BY MIRIAM RINN
NEWJERSEYNEWSROOM.COM
MOVIE REVIEW
Some movies test the endurance of even the most patient viewer and yet turn out to be worth the effort. “Once Upon a Time in Anatolia,” co-written and directed by Nuri Bilge Ceylon, may be one of those, but I’m not convinced.
It’s certainly received a lot of praise--the movie shared the Grand Prix at Cannes, was a selection at the New York Film Festival, and Turkey has submitted it to the Academy Awards for best foreign-language film. All this, despite a 150-minute running time and glacial pacing. Actually, the glaciers are melting more rapidly.

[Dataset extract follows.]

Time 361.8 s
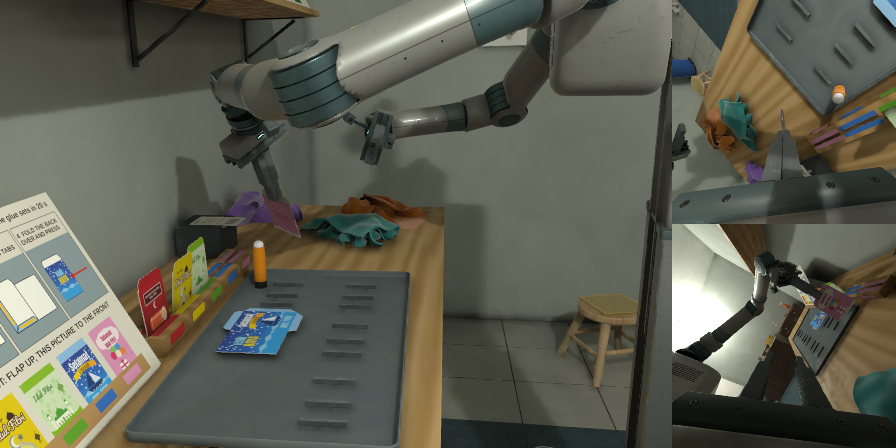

The film opens at dusk on the wild steppes of Anatolia, a brooding landscape of rolling hills and narrow winding roads. A group of men pile into several cars and set out to find a body. The group includes a doctor, a prosecutor, several detectives and police officers, a bunch of manual laborers, and two brothers suspected of murder. One of the brothers thinks he remembers where he buried a body and directs the convoy to one spot after another.
At each stop, the laborers pile out and start to dig. When they discover nothing, the cars load up again, head to the next stop, and then the next. This goes on for about 45 minutes, with desultory conversation amongst the men about different topics--adultery, office politics, the appeal/repulsion of the rural steppes, suicide, and a protracted discussion about yogurt. It’s a long slog, and the viewer feels the boredom and frustration of the men as each stop results in disappointment--or maybe that‘s our own boredom and frustration. We’re talking about three-quarters of an hour with nothing happening, after all.

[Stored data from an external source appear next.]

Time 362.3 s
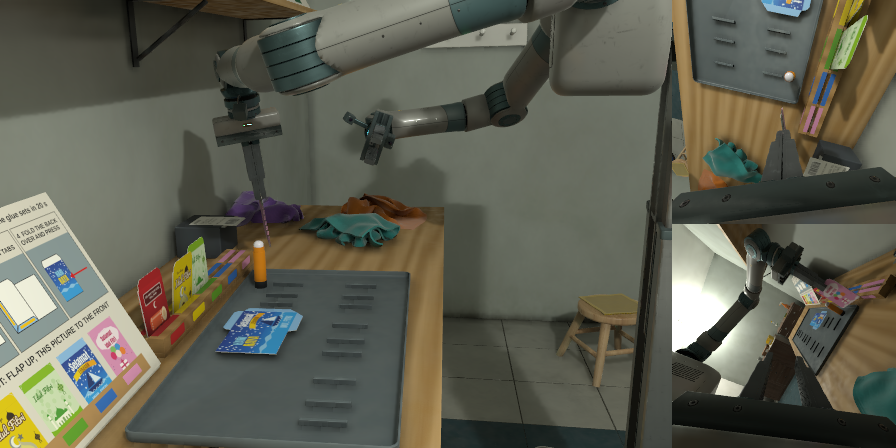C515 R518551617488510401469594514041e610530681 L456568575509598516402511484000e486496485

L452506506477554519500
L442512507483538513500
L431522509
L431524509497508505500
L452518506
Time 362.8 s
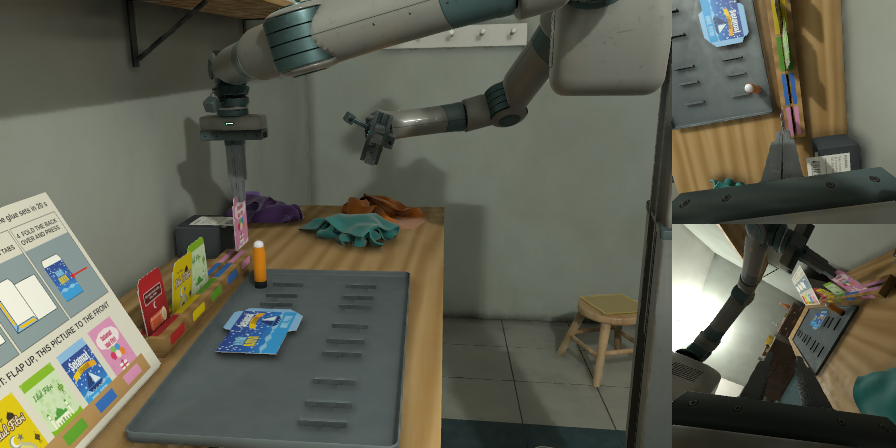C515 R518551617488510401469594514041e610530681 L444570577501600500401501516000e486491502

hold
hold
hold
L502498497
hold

Almost the entire movie is filmed at night, with dramatic chiaroscuro lighting, mostly aimed at the doctor, who is the film’s point of view character. He is a mysterious figure about whom we discover more through flashbacks, including why he is willing to stay in such a remote, rural location. But this is not a character study in the conventional sense, unless it is the character of the locality, an isolated area dotted with poor villages and the small-town intrigues they engender. The still camera work in wide screen emphasizes the vast distances between houses, and perhaps between the people, too. This is an ancient place, we feel, which keeps its secrets.

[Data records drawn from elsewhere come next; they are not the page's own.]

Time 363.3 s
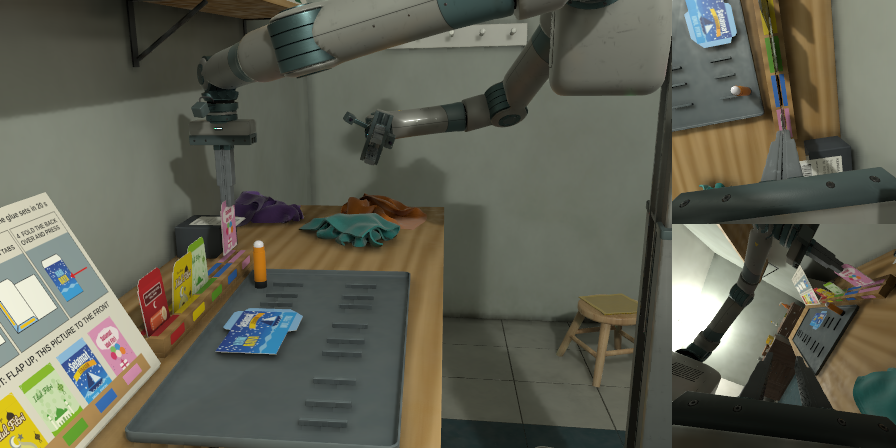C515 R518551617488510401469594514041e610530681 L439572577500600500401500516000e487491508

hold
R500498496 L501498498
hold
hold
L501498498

As dawn approaches, the party gets hungry and stops at a village elder’s to eat. The elder takes the value of hospitality seriously, as well as his connections to some of the officials, and the household arises to prepare a full meal for the guests. The old man’s youngest daughter slips in and out to serve, which leads to some talk about women, sexuality, and honor. Although we see the girl, she says nothing, and that in itself tells a story. The film is peopled almost exclusively with men, and although they talk about the women in their lives, at time with deep feeling, those women hardly appear.